Baudot encoding
Theory
Why This Matters
Baudot code, invented by Émile Baudot in 1870 and later standardised as the International Telegraph Alphabet No. 2 (ITA2), was the dominant encoding for electromechanical teleprinters (teletypes) through most of the twentieth century. It underpins RTTY (Radio Teletype) transmissions still audible on shortwave frequencies and was used as a pre-encryption layer before cipher machines in both World Wars — notably, the Lorenz SZ40/42 cipher machine operated on ITA2 streams. In CTF challenges, Baudot/ITA2 appears as 5-bit binary sequences, sometimes disguised as octal (0–31) or decimal values. The key analytical difficulty is the shift-state dependency: the same 5-bit code produces a different character depending on whether the decoder is currently in LETTERS or FIGURES mode.
Core Concept
ITA2 uses 5 bits to encode characters, giving 32 possible code points (0–31).

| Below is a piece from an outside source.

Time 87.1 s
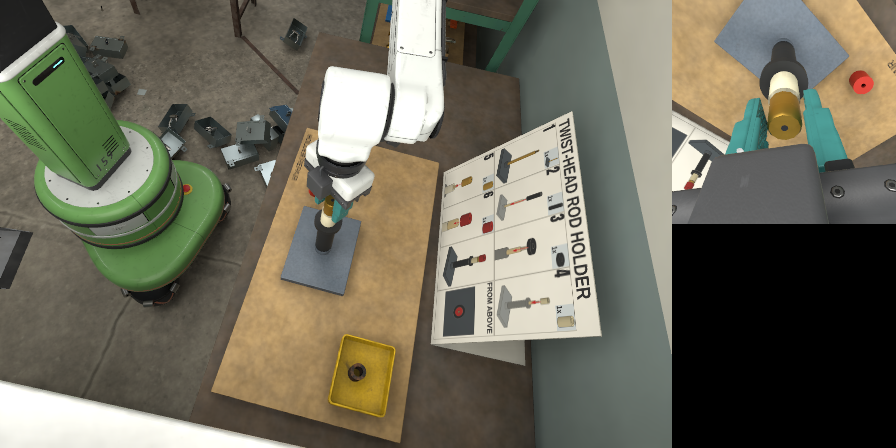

Because 32 code points are insufficient for both letters and special characters, ITA2 uses two shift states: LTRS (code 31, 11111) switches the decoder into letters mode, and FIGS (code 27, 11011) switches it into figures mode. In letters mode, code 01 decodes to "A"; in figures mode, the same code decodes to "-". This effectively doubles the character set to approximately 58 printable characters plus control codes.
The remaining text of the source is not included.